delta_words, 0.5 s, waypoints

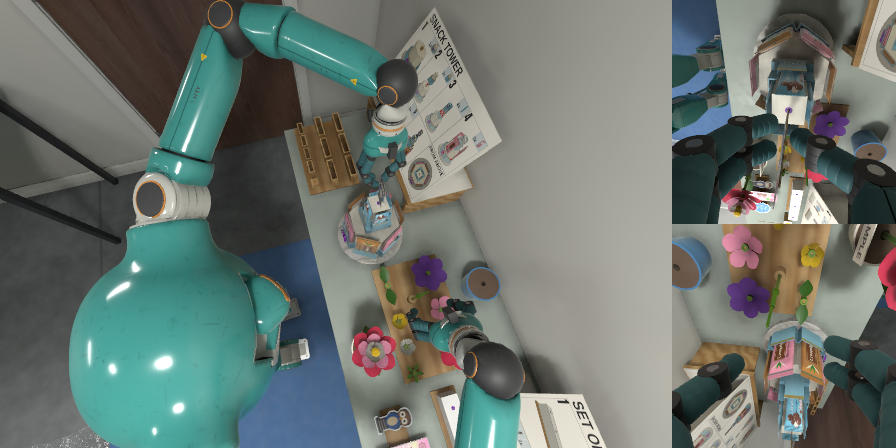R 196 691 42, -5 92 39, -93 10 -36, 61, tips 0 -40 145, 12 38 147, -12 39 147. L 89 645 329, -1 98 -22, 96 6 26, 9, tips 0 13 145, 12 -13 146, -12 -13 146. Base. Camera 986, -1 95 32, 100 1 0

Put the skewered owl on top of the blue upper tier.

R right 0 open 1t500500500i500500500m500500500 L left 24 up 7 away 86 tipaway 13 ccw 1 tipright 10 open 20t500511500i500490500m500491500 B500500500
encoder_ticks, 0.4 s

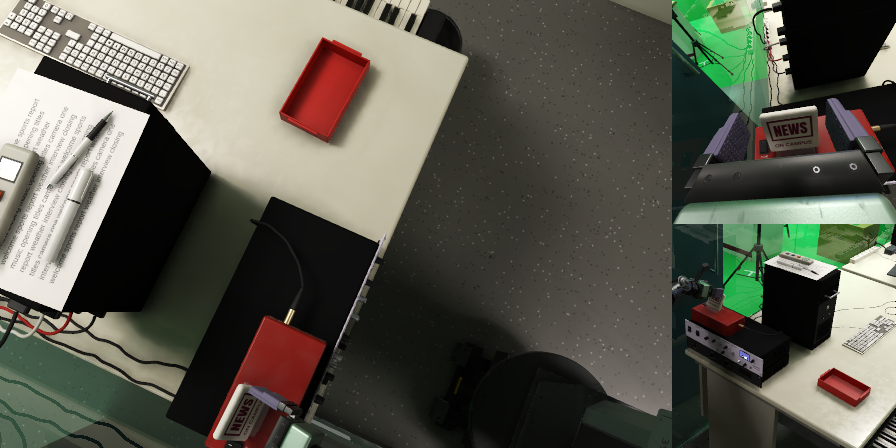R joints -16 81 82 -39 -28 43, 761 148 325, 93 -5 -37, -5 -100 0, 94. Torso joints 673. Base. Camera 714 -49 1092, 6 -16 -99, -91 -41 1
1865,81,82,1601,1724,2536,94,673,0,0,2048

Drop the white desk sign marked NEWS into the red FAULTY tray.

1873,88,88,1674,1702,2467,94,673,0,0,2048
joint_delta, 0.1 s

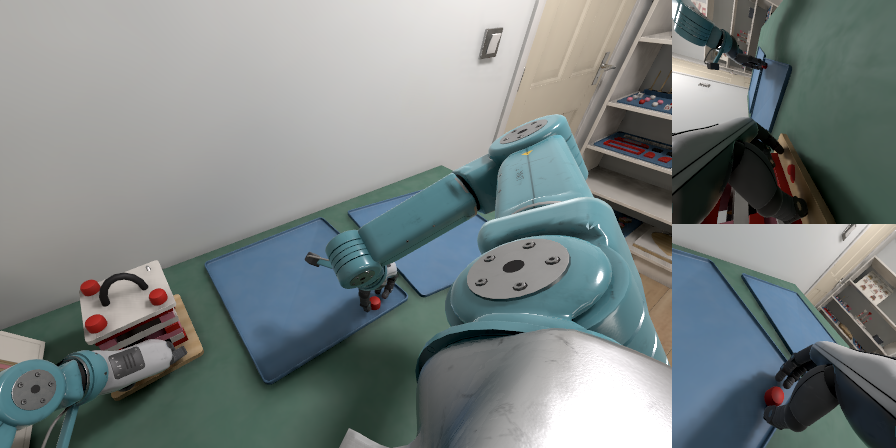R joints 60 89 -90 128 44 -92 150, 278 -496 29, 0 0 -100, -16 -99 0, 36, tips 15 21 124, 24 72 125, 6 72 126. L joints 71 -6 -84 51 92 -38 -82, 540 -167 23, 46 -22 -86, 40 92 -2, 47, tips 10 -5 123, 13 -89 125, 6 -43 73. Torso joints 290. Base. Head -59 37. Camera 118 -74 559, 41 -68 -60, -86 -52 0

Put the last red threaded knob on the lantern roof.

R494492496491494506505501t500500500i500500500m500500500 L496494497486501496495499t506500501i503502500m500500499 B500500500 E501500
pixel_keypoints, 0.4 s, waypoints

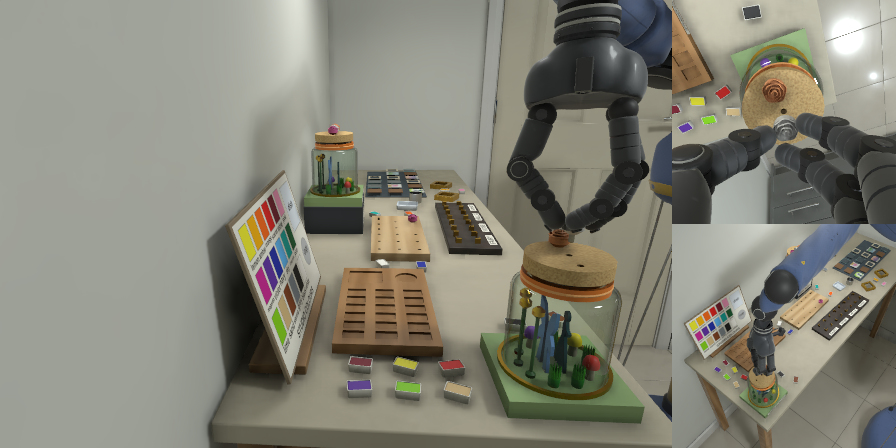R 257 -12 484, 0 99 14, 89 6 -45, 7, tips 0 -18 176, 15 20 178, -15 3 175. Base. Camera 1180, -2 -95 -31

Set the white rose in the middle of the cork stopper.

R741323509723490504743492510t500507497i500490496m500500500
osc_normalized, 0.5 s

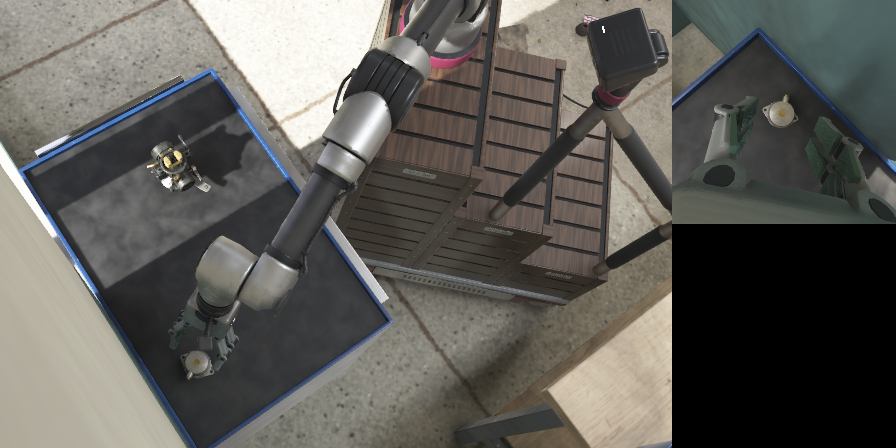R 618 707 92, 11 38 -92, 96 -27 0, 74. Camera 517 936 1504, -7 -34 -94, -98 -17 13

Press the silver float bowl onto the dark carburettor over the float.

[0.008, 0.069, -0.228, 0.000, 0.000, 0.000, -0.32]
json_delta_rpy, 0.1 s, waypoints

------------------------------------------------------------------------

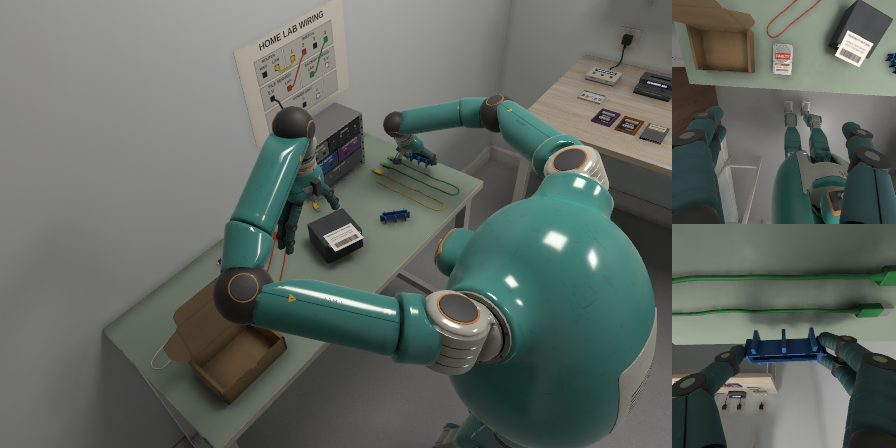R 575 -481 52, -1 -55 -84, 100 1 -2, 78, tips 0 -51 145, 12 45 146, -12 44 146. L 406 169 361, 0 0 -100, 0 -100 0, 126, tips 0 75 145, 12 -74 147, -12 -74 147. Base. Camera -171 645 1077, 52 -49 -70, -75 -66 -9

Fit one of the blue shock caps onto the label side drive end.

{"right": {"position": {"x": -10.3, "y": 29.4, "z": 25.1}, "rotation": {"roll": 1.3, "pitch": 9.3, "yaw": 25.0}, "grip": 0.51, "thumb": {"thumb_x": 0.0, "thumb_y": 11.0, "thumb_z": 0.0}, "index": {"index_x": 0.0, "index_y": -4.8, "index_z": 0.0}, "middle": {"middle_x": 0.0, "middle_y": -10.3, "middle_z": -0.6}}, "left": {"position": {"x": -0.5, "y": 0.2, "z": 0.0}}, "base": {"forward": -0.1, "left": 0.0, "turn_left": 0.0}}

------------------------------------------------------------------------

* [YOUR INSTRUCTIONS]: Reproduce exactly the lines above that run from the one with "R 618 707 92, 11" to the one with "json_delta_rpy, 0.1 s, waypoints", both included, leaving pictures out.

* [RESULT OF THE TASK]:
R 618 707 92, 11 38 -92, 96 -27 0, 74. Camera 517 936 1504, -7 -34 -94, -98 -17 13

Press the silver float bowl onto the dark carburettor over the float.

[0.008, 0.069, -0.228, 0.000, 0.000, 0.000, -0.32]
json_delta_rpy, 0.1 s, waypoints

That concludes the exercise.